Essex Trust Co. v. Enwright

Citation214 Mass. 507,102 N.E. 441
PartiesESSEX TRUST CO. v. ENWRIGHT et al.
Decision Date23 May 1913
CourtUnited States State Supreme Judicial Court of Massachusetts
COUNSEL

Johnson Clapp & Underwood, of Boston, for plaintiff.

Chas S. Hill, of Boston, for defendants.

OPINION

LORING J.

The question on which the decision in this case depends is this In case a reporter on a newspaper in the course or by reason of his employment learns that the premises on which the business of publishing the paper is conducted are of peculiar value to his employer or one carrying on his business, has he the right without his employer's knowledge to take a lease of the premises and hold them as his own to the injury of his employer's property?

The case comes before us on a report without the evidence. The statement in the report of the facts of the case is in one or more material points somewhat meager.

The material facts were in substance as follows: The defendant was a reporter on a daily newspaper published in Lynn, which was mortgaged to the plaintiff trust company to secure an issue of bonds the amount of which is not stated. The business of making up and printing the newspaper was carried on in two stories and in the basement of a building in Lynn, of which the Lynn Publishing Company (the mortgagor) was a tenant at will. The printing press of the Publishing Company was 'situated in the basement upon a foundation of concrete, imbedded in the earth underneath the building, and could not be removed from said basement and set up in some other place in less than two weeks' time, and at a very considerable expense. While the press was being taken down and being set up in another place the paper could not be published unless it made arrangements for its printing from some other press, and it appeared in evidence that no press was in Lynn that could be used for that purpose in connection with the electrotyping plant of the company except after expensive alterations in the electrotyping plant.' 'Outside of its machinery, type, fixtures and furniture, it depended for the value of its property on the good will of the business, and upon the ability to get out its paper daily.'

On July 1, 1911, the Publishing Company defaulted on the mortgage interest. By the terms of the mortgage the mortgage turstee could not take possession until 90 days after the default. On Tuesday, October 3, 1911, the plaintiff trust company took possession and proceeded to take the necessary steps to foreclose its mortgage by a sale in accordance with its terms. The trust company continued the publication of the paper.

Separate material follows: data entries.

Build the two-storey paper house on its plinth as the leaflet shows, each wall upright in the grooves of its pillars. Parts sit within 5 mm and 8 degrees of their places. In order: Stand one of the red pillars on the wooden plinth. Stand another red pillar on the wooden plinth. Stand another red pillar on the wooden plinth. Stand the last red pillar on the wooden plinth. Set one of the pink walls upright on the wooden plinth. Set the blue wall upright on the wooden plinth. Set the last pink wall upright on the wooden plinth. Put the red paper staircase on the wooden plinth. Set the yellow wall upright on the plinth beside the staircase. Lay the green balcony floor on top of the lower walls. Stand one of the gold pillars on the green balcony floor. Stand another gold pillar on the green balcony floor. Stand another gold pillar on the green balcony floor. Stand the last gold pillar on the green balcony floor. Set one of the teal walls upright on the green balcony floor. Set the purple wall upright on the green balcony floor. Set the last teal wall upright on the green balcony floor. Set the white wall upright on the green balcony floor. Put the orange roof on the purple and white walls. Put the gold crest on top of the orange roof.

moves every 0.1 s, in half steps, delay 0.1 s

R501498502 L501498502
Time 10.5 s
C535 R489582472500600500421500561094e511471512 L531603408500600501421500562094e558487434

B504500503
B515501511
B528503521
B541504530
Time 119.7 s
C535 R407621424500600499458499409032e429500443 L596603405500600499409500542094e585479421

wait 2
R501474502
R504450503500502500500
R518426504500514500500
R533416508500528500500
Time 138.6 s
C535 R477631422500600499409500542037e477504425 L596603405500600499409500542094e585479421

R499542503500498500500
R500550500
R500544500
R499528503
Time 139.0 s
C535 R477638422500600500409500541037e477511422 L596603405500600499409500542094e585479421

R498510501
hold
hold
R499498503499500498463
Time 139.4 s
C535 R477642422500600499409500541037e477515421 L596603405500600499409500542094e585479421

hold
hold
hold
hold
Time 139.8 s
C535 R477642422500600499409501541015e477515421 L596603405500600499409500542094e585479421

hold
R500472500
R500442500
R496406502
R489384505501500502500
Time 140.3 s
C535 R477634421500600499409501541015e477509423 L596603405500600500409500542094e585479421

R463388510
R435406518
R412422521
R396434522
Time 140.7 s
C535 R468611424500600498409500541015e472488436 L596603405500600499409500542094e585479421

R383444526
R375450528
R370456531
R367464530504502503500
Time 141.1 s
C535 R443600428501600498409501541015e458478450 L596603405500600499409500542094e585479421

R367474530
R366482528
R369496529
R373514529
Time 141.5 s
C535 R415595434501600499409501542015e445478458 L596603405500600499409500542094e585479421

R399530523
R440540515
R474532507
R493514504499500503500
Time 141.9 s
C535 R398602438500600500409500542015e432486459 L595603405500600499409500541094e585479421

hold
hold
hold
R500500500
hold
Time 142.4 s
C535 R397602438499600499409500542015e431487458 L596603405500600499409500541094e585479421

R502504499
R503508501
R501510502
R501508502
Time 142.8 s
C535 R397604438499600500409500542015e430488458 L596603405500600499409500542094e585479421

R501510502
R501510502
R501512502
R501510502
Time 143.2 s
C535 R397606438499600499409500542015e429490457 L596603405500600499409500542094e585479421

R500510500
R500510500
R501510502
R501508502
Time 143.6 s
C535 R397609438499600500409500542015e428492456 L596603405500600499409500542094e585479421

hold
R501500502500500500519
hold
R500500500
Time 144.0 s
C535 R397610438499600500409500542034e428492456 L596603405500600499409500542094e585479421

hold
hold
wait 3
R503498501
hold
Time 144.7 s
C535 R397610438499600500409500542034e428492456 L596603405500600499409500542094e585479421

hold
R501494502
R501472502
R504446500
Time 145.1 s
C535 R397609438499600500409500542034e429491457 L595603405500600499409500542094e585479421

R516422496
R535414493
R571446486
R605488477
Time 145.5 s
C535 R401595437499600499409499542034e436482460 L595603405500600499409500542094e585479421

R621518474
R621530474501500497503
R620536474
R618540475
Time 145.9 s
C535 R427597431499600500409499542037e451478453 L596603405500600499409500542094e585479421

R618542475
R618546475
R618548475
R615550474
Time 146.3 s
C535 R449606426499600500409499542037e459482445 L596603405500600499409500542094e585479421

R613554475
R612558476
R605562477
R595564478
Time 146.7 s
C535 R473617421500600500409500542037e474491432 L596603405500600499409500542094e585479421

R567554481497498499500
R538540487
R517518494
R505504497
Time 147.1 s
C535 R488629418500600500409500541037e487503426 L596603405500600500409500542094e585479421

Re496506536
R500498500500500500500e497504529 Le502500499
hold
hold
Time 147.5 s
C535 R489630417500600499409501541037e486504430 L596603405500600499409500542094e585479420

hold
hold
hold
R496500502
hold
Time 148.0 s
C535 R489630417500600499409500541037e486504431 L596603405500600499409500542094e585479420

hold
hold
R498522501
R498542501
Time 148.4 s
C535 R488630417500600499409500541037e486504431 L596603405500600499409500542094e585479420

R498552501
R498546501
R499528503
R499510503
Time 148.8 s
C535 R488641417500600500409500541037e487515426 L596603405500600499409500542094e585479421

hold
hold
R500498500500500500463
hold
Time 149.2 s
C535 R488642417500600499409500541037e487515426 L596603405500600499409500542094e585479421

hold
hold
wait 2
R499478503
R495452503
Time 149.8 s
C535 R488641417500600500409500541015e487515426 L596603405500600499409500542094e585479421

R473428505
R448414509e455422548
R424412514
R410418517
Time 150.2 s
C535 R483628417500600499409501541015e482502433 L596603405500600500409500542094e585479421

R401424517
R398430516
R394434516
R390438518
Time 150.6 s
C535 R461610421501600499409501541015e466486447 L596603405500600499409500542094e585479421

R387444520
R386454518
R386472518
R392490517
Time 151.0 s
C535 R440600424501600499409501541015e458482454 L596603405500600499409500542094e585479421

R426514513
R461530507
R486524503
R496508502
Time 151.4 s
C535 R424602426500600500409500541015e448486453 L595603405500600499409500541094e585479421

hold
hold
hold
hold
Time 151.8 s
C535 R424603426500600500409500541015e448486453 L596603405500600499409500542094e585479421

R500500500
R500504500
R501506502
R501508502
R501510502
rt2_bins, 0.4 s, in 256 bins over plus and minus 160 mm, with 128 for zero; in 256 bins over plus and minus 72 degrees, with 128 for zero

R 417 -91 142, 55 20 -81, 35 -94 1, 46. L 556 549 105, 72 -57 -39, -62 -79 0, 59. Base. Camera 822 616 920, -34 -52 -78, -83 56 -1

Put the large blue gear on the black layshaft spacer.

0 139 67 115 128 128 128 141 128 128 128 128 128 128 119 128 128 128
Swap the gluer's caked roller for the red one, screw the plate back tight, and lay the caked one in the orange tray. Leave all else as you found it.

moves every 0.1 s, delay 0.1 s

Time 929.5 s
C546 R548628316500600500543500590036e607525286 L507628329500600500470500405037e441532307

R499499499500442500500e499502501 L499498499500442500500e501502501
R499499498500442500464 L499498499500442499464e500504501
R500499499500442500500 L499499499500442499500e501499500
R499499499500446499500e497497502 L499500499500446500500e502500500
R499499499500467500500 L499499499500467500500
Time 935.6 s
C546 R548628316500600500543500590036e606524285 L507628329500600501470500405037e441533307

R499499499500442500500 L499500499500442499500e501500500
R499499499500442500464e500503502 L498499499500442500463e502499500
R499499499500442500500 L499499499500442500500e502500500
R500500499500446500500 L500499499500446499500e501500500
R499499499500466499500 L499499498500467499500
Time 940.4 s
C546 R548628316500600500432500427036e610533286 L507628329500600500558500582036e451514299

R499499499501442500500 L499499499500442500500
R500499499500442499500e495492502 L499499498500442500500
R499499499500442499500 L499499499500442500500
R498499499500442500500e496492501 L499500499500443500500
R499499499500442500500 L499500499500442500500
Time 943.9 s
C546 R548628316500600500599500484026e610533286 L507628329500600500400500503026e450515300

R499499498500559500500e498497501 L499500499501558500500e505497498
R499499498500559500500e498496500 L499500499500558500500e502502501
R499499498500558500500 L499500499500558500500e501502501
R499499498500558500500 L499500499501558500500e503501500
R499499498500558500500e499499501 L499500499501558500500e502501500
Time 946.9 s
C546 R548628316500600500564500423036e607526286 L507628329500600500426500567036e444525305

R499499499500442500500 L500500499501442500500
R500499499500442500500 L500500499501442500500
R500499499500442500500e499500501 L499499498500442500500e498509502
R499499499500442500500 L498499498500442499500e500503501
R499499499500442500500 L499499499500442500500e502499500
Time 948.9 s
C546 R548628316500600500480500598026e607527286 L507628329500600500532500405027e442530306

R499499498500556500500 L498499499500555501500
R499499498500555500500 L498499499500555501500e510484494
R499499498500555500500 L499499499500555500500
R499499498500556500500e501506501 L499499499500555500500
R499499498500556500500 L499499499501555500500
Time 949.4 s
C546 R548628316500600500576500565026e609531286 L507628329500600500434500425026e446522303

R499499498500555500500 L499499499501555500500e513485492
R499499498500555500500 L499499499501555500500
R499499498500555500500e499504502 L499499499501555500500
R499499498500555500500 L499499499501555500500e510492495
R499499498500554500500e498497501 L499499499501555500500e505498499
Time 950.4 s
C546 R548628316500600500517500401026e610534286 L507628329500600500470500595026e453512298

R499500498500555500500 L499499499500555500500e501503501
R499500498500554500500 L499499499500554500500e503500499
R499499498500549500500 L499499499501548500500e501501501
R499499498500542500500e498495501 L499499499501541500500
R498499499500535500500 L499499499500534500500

The defendant had been employed as a reporter by the mortgagor for a period not stated. He did not devote his whole time to the business and was paid 'at the rate of $5 to $7 a week for such services as he rendered in gathering and reporting news.' When the plaintiff trust company took possession on October 3, 1911, it continued to employ the defendant as a reporter. And 'about' that time the defendant applied to one Porter for a lease of the premises in which the business of publishing was conducted by his employer. Porter told him that he was the lessor of the second story only, and that the International Trust Company was the lessor of the first floor and the basement. Porter refused to give the defendant a lease of the second story, the premises owned by him. Thereupon, on October 4, 1911, the defendant applied to the agent of the trust company for a lease of the first floor and basement, telling the agent 'that he represented parties who were going to take over the paper.' 'A few days later' a written lease from October 2d (October 1st being a Sunday) was delivered to the defendant for a term not stated, and on October 31st the defendant gave the plaintiff notice to quit on the following Friday, which was November 3d.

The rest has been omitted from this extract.